Ricordano i giudici costituzionali che l’istituto del servizio civile ha subito diverse trasformazioni per via dei «ripetuti interventi legislativi» che ne hanno modificato i contorni. «Dall’originaria matrice di prestazione sostitutiva del servizio militare di leva», il servizio civile é stato progressivamente qualificato come «istituto a carattere volontario», al quale si accede per pubblico concorso.

Come già affermato dalla Corte costituzionale, in una precedente pronuncia (sentenza 309/2013) «il dovere di difesa della patria non si risolve soltanto in attività finalizzate a contrastare o prevenire un’aggressione esterna, ma può comprendere anche attività di impegno sociale non armato».

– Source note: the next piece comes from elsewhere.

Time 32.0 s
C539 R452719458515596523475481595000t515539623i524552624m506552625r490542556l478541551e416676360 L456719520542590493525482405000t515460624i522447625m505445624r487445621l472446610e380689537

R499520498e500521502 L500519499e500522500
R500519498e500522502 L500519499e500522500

Per tale ragione, escludere i cittadini stranieri, che risiedono regolarmente in Italia, da queste attività è di per sé «irragionevole». Nella decisione viene evidenziato l’importante principio secondo cui la possibilità di ammissione degli stranieri regolari è anche un’opportunità di «integrazione e di formazione alla cittadinanza».

Come già affermato dalla stessa giurisprudenza costituzionale, infatti, l’attività di impegno sociale che la persona è chiamata a svolgere nell’ambito del servizio civile «deve essere ricompresa tra i valori fondanti dell’ordinamento giuridico, riconosciuti, insieme ai diritti inviolabili dell’uomo, come base della convivenza sociale normativamente prefigurata dal Costituente».

L’esclusione dei cittadini stranieri dalla possibilità di prestare il servizio civile nazionale, «impedendo loro di concorrere a realizzare progetti di utilità sociale e, di conseguenza, di sviluppare il valore del servizio a favore del bene comune, comporta dunque un’ingiustificata limitazione al pieno sviluppo della persona e all’integrazione nella comunità di accoglienza».

Alla luce di tali principi, la Consulta ha quindi ritenuto dover dichiarare l’illegittimità costituzionale dell’articolo 3 citato nella parte in cui prevede il requisito della cittadinanza ai fini dell’ammissione allo svolgimento del servizio civile.